A growing category for Twins Talent, Debbie explains, involves companies that want to test or demonstrate technology using identical twins.

  • They have found twins for companies using fingerprints for applications like Touch ID. 
  • They have found identical twins for a trade show where a company working on facial recognition wanted to showcase how their tech could differentiate between twins.

Despite being called “identical twins,” no twins have exactly the same fingerprint — their small physical differences make them the perfect stress test of biometric software.

***

The Ganz sisters are always growing their twins, triplets, and quads database. But they haven’t needed ads since the restaurant opened.

Instead, multiples find them on their Instagram page, @TwinsTalent, often after seeing them in the news, or even by calling what was once the phone number for Twins Restaurant. (People still try to make reservations, too.) 

When asked if Twins Talent has any competitors nipping at its heels, Debbie replies, “No, zero.” As far as I can tell, her answer is not bombast, just the truth. Their twins business is one of a kind.

Out of Their Niche

Nowadays, working with twins and multiples comprises just a fraction of the Ganz sisters’ business.

“We love twins. We are twins. That’s our community,” says Debbie. “But… it’s a niche under our larger umbrella.”

Entertainment folks knew the sisters were experts at finding people, so they turned to them for all kinds of specific, non-twin casting requests. The sisters became general casting directors, then started developing original programming.

The Ganz sisters at an interview for the NBC reality show “The Restaurant” in 2003 in New York City (Lawrence Lucier/Getty Images)
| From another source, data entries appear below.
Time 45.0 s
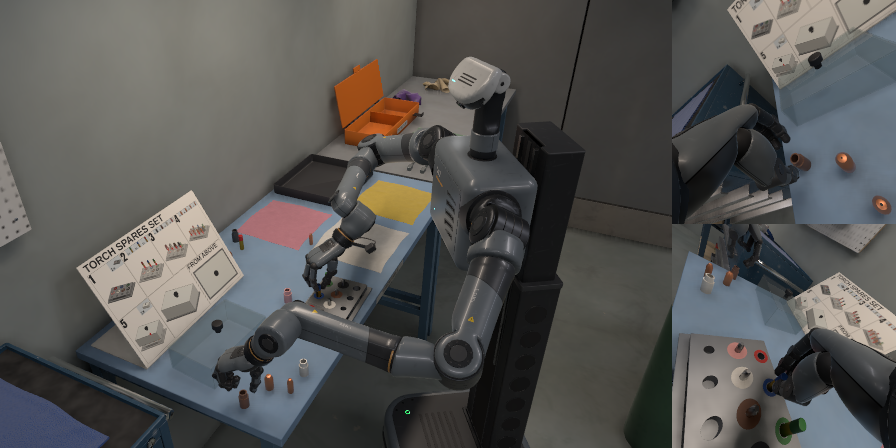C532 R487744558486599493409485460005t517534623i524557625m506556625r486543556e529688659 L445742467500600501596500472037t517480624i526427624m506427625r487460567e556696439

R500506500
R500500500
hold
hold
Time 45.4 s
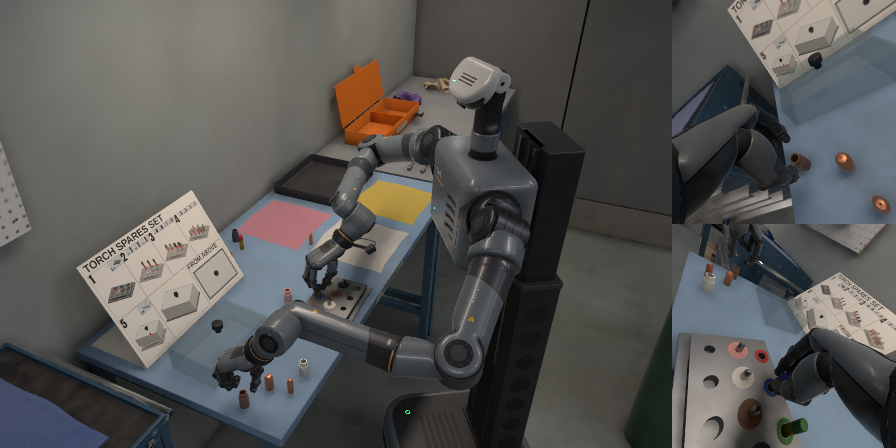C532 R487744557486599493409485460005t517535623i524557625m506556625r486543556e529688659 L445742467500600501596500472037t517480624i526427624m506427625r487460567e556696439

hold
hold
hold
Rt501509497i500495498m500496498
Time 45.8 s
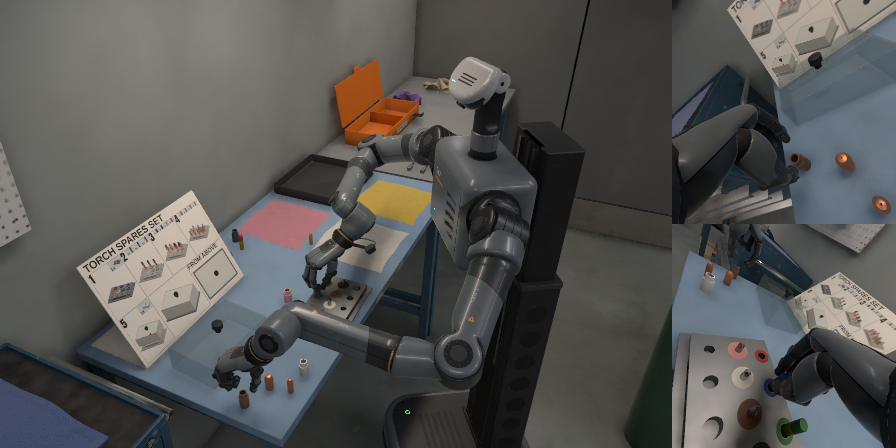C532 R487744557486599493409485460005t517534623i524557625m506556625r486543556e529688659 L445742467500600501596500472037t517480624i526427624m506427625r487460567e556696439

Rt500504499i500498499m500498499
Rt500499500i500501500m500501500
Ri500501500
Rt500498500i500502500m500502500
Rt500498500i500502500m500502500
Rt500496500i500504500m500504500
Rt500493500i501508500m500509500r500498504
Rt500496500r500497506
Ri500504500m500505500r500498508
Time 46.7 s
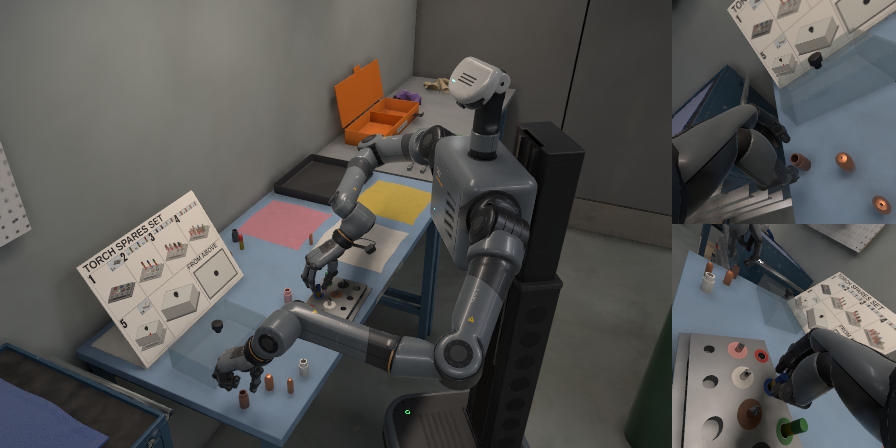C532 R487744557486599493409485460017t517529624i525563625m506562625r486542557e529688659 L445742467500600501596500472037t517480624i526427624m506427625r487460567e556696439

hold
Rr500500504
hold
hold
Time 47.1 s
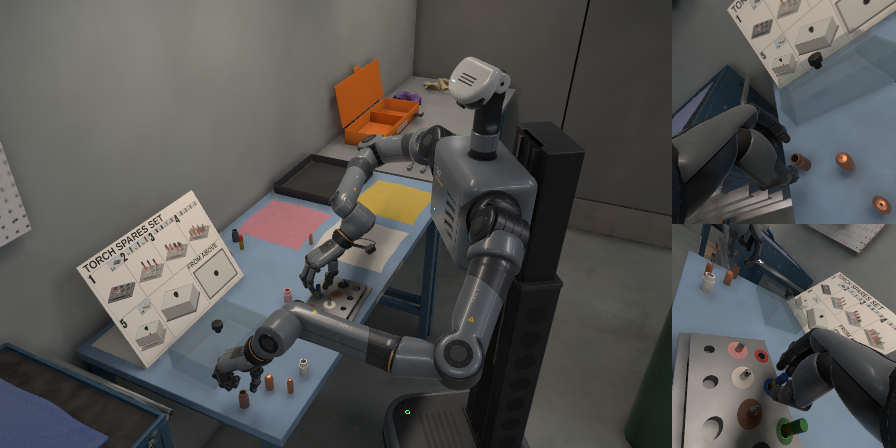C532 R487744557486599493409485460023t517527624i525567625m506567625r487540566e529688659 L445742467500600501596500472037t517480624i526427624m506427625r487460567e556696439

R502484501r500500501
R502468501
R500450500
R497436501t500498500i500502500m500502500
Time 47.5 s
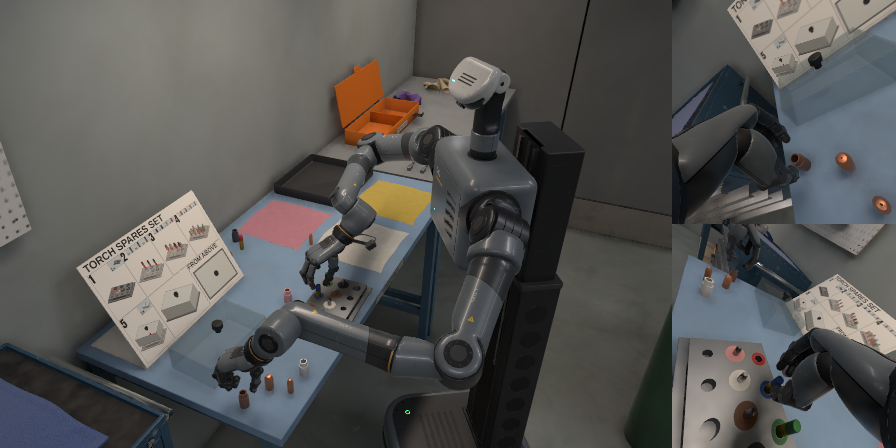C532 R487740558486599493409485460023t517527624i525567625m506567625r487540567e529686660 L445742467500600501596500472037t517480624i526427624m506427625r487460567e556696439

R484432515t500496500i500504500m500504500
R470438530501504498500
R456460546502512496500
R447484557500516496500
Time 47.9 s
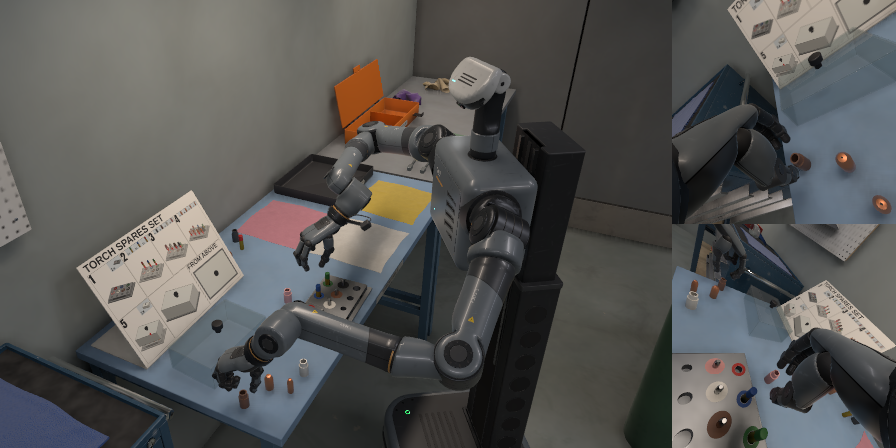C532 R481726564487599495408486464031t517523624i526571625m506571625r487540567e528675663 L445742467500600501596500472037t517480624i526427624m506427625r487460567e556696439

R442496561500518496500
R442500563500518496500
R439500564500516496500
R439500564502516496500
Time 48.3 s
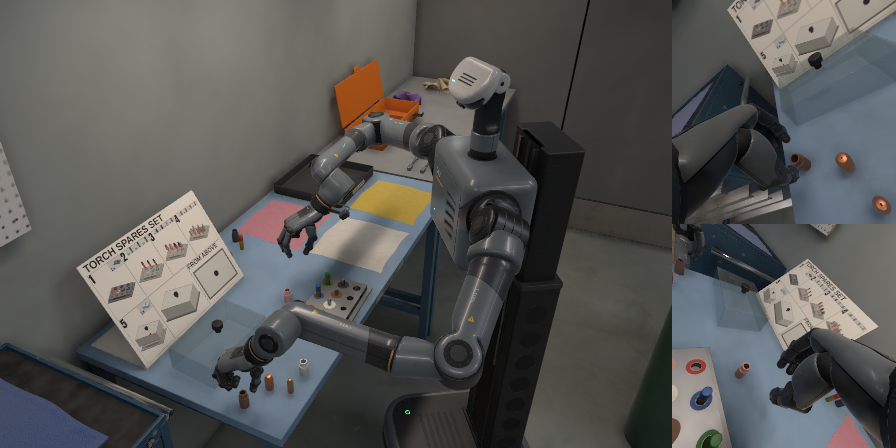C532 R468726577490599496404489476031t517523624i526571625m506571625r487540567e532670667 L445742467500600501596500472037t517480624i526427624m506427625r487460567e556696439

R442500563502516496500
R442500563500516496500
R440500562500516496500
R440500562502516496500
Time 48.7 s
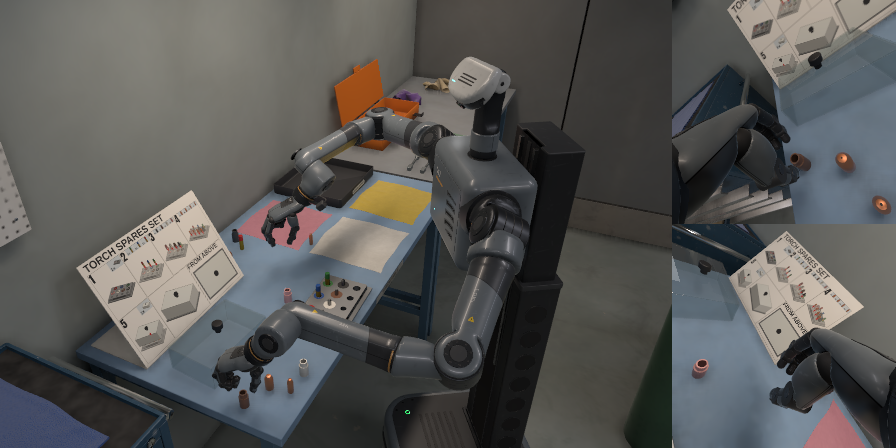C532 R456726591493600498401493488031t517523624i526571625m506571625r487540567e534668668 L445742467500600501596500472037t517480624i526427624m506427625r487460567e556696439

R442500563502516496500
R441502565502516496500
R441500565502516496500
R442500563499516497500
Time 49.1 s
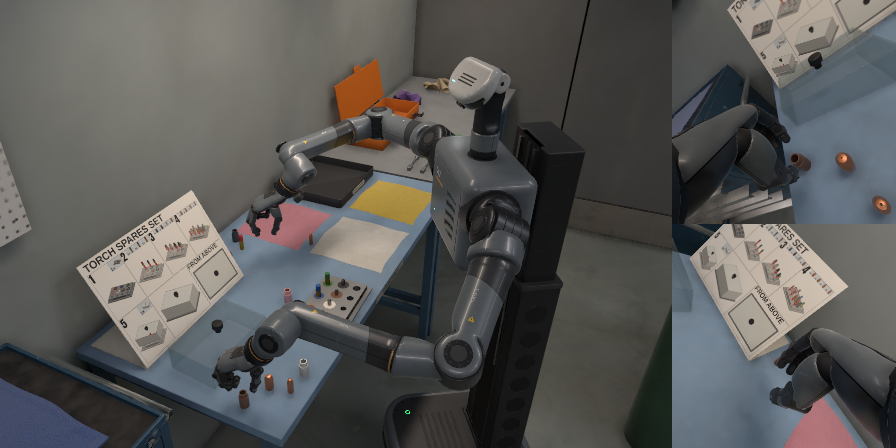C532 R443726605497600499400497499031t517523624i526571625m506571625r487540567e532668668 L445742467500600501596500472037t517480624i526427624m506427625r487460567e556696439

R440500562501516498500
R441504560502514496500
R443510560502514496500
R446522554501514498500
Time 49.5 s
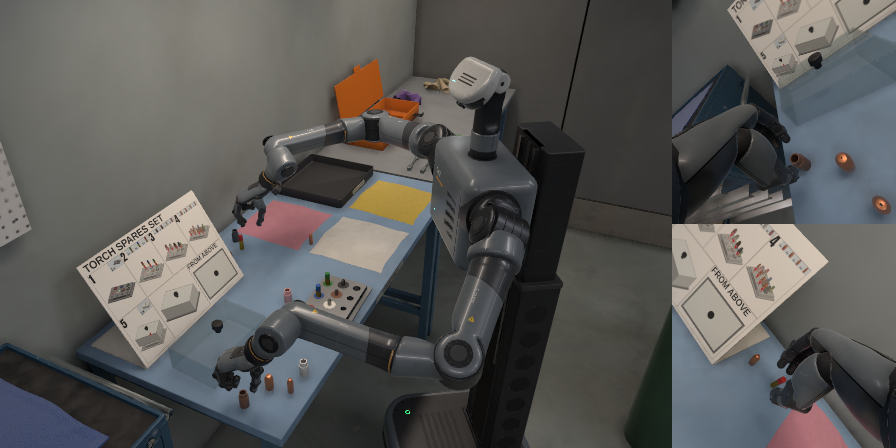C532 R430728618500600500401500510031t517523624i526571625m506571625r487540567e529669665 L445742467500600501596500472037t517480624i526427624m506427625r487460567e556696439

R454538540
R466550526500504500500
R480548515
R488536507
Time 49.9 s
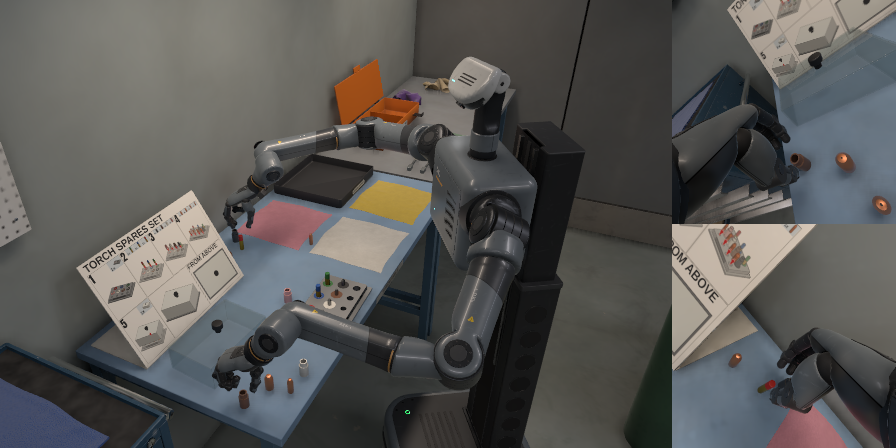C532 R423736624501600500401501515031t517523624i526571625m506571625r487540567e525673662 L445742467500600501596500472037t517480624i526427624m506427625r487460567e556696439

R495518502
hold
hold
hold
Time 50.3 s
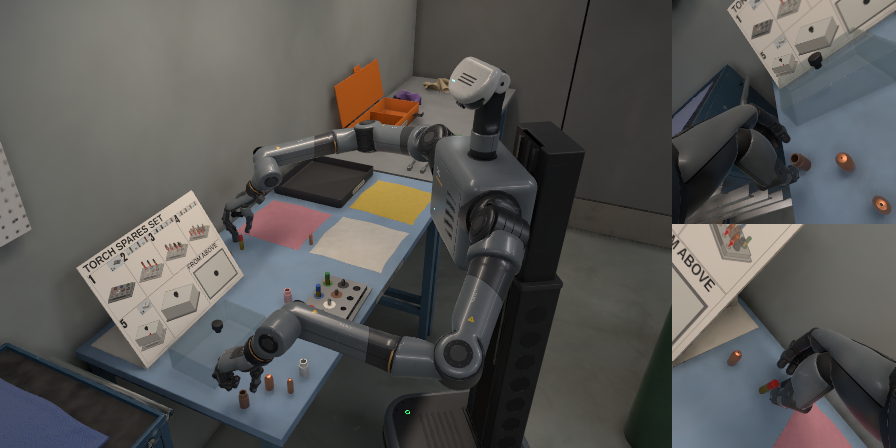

Today, they have a division of labor: Debbie runs Twins Talent Management, representing twins and multiples, while Lisa — through her own Twins Talent Productions and as an executive at Lusid Media — does original programming like…

  • Casting participants on “Hell’s Kitchen,” HGTV’s “House in a Hurry,” and other reality shows 
  • Developing a true-crime, multipart documentary called Perfect World that is streaming on Peacock
  • Casting hundreds of female cancer survivors for a show on SurvivorNetTV
  • Selling show concepts to networks and streamers, such as “Fat Chef” to The Food Network

The twins’ move from a niche of representing twins to mainstream casting and development may seem unusual. But it’s a phenomenon that plays out across industries:

  • Whole Foods began as a small, natural-foods store for vegetarians with a devoted base of crunchy-granola customers. Today, it is an upscale grocery-store chain owned by Amazon.
  • Beats by Dre built a multibillion-dollar headphone company in part by prioritizing heavy bass for people listening to rap and hip-hop. But as they grew into the company acquired by Apple, they also made noise-canceling headphones for frequent fliers and office workers.
  • Taika Waititi’s early recognition from directing and acting in quirky comedies — such as What We Do in the Shadows and Hunt for the Wilderpeople — led to his gigs writing and directing Marvel and Star Wars movies. 

The Ganz sisters (Kathleen Voege/Getty Images; photo illustration by The Hustle)

But the Ganz sisters will never leave behind the world of twins. 

They inevitably come up with twins-related projects to work on together. They constantly connect and help out other twins. And they’re eternally grateful for the opportunities Twins Restaurant opened up for them.

“I think most people spend their whole life trying to do something good or special,” says Debbie. “Lisa and I feel very blessed that when we were in our twenties, we created something no one in the world had ever created — that it exploded into so many interesting platforms.”